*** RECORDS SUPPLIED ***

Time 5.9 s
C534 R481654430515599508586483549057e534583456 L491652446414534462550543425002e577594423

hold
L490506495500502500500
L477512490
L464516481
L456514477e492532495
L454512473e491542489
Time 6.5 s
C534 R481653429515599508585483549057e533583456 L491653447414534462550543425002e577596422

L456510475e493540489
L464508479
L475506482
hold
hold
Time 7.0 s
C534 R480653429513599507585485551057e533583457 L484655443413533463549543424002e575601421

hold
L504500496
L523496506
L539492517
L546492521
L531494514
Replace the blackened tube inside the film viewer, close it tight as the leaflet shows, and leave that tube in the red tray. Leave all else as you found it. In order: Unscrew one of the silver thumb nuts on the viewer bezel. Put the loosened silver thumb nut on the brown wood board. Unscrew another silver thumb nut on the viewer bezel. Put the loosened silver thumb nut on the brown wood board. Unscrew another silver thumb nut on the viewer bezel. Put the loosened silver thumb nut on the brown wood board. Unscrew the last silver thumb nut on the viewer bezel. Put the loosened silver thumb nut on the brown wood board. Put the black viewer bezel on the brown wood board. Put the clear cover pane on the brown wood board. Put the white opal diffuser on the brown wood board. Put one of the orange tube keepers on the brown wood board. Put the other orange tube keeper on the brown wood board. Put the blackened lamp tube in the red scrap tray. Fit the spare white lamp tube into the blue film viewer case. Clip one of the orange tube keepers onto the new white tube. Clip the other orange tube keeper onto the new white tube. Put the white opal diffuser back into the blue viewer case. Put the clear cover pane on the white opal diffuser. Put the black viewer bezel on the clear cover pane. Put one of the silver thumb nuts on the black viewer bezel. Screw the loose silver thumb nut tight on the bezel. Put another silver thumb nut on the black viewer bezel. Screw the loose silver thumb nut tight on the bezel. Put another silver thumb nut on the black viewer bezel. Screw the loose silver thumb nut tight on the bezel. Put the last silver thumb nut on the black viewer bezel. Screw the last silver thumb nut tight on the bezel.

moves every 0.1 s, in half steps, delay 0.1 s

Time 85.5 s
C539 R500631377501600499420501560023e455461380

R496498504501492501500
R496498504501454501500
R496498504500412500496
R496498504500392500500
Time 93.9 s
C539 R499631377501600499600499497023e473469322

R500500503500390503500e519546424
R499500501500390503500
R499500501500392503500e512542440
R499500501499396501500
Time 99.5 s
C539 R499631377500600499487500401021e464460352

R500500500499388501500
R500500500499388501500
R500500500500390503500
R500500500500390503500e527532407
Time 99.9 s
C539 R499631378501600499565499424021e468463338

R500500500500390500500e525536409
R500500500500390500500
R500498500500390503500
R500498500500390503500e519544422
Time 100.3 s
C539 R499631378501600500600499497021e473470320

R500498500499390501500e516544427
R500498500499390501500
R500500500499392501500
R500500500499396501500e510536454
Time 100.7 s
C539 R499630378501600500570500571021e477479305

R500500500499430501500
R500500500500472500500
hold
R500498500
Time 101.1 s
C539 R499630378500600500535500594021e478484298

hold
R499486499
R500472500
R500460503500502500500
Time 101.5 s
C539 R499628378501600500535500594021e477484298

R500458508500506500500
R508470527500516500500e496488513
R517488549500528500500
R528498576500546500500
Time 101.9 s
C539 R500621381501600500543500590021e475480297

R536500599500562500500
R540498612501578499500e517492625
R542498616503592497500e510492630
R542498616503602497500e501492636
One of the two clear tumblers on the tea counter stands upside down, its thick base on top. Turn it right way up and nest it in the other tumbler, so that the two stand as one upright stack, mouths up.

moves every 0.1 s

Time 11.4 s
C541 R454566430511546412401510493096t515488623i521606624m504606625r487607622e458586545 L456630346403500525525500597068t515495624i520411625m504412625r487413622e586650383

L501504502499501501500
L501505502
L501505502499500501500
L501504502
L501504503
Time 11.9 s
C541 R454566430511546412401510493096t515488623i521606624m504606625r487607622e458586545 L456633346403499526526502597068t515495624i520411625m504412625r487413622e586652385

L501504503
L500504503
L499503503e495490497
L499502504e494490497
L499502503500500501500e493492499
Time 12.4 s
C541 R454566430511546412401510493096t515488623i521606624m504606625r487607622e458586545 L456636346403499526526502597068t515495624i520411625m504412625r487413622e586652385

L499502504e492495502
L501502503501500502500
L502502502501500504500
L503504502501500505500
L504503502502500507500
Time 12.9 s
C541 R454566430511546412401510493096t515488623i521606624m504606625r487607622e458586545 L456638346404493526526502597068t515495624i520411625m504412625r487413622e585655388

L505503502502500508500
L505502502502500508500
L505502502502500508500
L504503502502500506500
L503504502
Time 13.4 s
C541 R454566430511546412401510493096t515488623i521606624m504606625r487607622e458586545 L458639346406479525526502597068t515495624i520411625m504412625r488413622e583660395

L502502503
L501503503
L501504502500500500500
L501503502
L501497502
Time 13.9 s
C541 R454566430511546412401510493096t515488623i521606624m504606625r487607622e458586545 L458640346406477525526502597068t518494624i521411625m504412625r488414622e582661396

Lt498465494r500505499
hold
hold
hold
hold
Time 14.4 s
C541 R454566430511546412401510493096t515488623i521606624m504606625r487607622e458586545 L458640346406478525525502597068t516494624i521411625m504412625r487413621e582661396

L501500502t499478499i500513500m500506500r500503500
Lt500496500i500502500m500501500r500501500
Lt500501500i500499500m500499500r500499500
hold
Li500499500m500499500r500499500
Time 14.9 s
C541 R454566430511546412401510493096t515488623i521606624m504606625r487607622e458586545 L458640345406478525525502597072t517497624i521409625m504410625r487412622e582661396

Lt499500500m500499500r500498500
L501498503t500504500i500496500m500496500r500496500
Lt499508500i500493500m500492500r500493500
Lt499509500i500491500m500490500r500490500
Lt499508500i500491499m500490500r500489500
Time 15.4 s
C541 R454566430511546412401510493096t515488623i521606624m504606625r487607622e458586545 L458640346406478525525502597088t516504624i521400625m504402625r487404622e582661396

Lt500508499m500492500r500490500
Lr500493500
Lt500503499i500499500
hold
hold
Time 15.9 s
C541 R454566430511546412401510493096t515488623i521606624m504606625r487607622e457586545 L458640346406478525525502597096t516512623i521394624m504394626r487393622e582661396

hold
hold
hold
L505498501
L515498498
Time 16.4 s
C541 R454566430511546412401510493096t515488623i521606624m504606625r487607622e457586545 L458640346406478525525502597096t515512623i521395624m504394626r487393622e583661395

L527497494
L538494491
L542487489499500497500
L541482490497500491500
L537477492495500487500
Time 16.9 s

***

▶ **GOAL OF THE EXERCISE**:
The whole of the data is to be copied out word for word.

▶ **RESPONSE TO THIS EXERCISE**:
Time 5.9 s
C534 R481654430515599508586483549057e534583456 L491652446414534462550543425002e577594423

hold
L490506495500502500500
L477512490
L464516481
L456514477e492532495
L454512473e491542489
Time 6.5 s
C534 R481653429515599508585483549057e533583456 L491653447414534462550543425002e577596422

L456510475e493540489
L464508479
L475506482
hold
hold
Time 7.0 s
C534 R480653429513599507585485551057e533583457 L484655443413533463549543424002e575601421

hold
L504500496
L523496506
L539492517
L546492521
L531494514
Replace the blackened tube inside the film viewer, close it tight as the leaflet shows, and leave that tube in the red tray. Leave all else as you found it. In order: Unscrew one of the silver thumb nuts on the viewer bezel. Put the loosened silver thumb nut on the brown wood board. Unscrew another silver thumb nut on the viewer bezel. Put the loosened silver thumb nut on the brown wood board. Unscrew another silver thumb nut on the viewer bezel. Put the loosened silver thumb nut on the brown wood board. Unscrew the last silver thumb nut on the viewer bezel. Put the loosened silver thumb nut on the brown wood board. Put the black viewer bezel on the brown wood board. Put the clear cover pane on the brown wood board. Put the white opal diffuser on the brown wood board. Put one of the orange tube keepers on the brown wood board. Put the other orange tube keeper on the brown wood board. Put the blackened lamp tube in the red scrap tray. Fit the spare white lamp tube into the blue film viewer case. Clip one of the orange tube keepers onto the new white tube. Clip the other orange tube keeper onto the new white tube. Put the white opal diffuser back into the blue viewer case. Put the clear cover pane on the white opal diffuser. Put the black viewer bezel on the clear cover pane. Put one of the silver thumb nuts on the black viewer bezel. Screw the loose silver thumb nut tight on the bezel. Put another silver thumb nut on the black viewer bezel. Screw the loose silver thumb nut tight on the bezel. Put another silver thumb nut on the black viewer bezel. Screw the loose silver thumb nut tight on the bezel. Put the last silver thumb nut on the black viewer bezel. Screw the last silver thumb nut tight on the bezel.

moves every 0.1 s, in half steps, delay 0.1 s

Time 85.5 s
C539 R500631377501600499420501560023e455461380

R496498504501492501500
R496498504501454501500
R496498504500412500496
R496498504500392500500
Time 93.9 s
C539 R499631377501600499600499497023e473469322

R500500503500390503500e519546424
R499500501500390503500
R499500501500392503500e512542440
R499500501499396501500
Time 99.5 s
C539 R499631377500600499487500401021e464460352

R500500500499388501500
R500500500499388501500
R500500500500390503500
R500500500500390503500e527532407
Time 99.9 s
C539 R499631378501600499565499424021e468463338

R500500500500390500500e525536409
R500500500500390500500
R500498500500390503500
R500498500500390503500e519544422
Time 100.3 s
C539 R499631378501600500600499497021e473470320

R500498500499390501500e516544427
R500498500499390501500
R500500500499392501500
R500500500499396501500e510536454
Time 100.7 s
C539 R499630378501600500570500571021e477479305

R500500500499430501500
R500500500500472500500
hold
R500498500
Time 101.1 s
C539 R499630378500600500535500594021e478484298

hold
R499486499
R500472500
R500460503500502500500
Time 101.5 s
C539 R499628378501600500535500594021e477484298

R500458508500506500500
R508470527500516500500e496488513
R517488549500528500500
R528498576500546500500
Time 101.9 s
C539 R500621381501600500543500590021e475480297

R536500599500562500500
R540498612501578499500e517492625
R542498616503592497500e510492630
R542498616503602497500e501492636
One of the two clear tumblers on the tea counter stands upside down, its thick base on top. Turn it right way up and nest it in the other tumbler, so that the two stand as one upright stack, mouths up.

moves every 0.1 s

Time 11.4 s
C541 R454566430511546412401510493096t515488623i521606624m504606625r487607622e458586545 L456630346403500525525500597068t515495624i520411625m504412625r487413622e586650383

L501504502499501501500
L501505502
L501505502499500501500
L501504502
L501504503
Time 11.9 s
C541 R454566430511546412401510493096t515488623i521606624m504606625r487607622e458586545 L456633346403499526526502597068t515495624i520411625m504412625r487413622e586652385

L501504503
L500504503
L499503503e495490497
L499502504e494490497
L499502503500500501500e493492499
Time 12.4 s
C541 R454566430511546412401510493096t515488623i521606624m504606625r487607622e458586545 L456636346403499526526502597068t515495624i520411625m504412625r487413622e586652385

L499502504e492495502
L501502503501500502500
L502502502501500504500
L503504502501500505500
L504503502502500507500
Time 12.9 s
C541 R454566430511546412401510493096t515488623i521606624m504606625r487607622e458586545 L456638346404493526526502597068t515495624i520411625m504412625r487413622e585655388

L505503502502500508500
L505502502502500508500
L505502502502500508500
L504503502502500506500
L503504502
Time 13.4 s
C541 R454566430511546412401510493096t515488623i521606624m504606625r487607622e458586545 L458639346406479525526502597068t515495624i520411625m504412625r488413622e583660395

L502502503
L501503503
L501504502500500500500
L501503502
L501497502
Time 13.9 s
C541 R454566430511546412401510493096t515488623i521606624m504606625r487607622e458586545 L458640346406477525526502597068t518494624i521411625m504412625r488414622e582661396

Lt498465494r500505499
hold
hold
hold
hold
Time 14.4 s
C541 R454566430511546412401510493096t515488623i521606624m504606625r487607622e458586545 L458640346406478525525502597068t516494624i521411625m504412625r487413621e582661396

L501500502t499478499i500513500m500506500r500503500
Lt500496500i500502500m500501500r500501500
Lt500501500i500499500m500499500r500499500
hold
Li500499500m500499500r500499500
Time 14.9 s
C541 R454566430511546412401510493096t515488623i521606624m504606625r487607622e458586545 L458640345406478525525502597072t517497624i521409625m504410625r487412622e582661396

Lt499500500m500499500r500498500
L501498503t500504500i500496500m500496500r500496500
Lt499508500i500493500m500492500r500493500
Lt499509500i500491500m500490500r500490500
Lt499508500i500491499m500490500r500489500
Time 15.4 s
C541 R454566430511546412401510493096t515488623i521606624m504606625r487607622e458586545 L458640346406478525525502597088t516504624i521400625m504402625r487404622e582661396

Lt500508499m500492500r500490500
Lr500493500
Lt500503499i500499500
hold
hold
Time 15.9 s
C541 R454566430511546412401510493096t515488623i521606624m504606625r487607622e457586545 L458640346406478525525502597096t516512623i521394624m504394626r487393622e582661396

hold
hold
hold
L505498501
L515498498
Time 16.4 s
C541 R454566430511546412401510493096t515488623i521606624m504606625r487607622e457586545 L458640346406478525525502597096t515512623i521395624m504394626r487393622e583661395

L527497494
L538494491
L542487489499500497500
L541482490497500491500
L537477492495500487500
Time 16.9 s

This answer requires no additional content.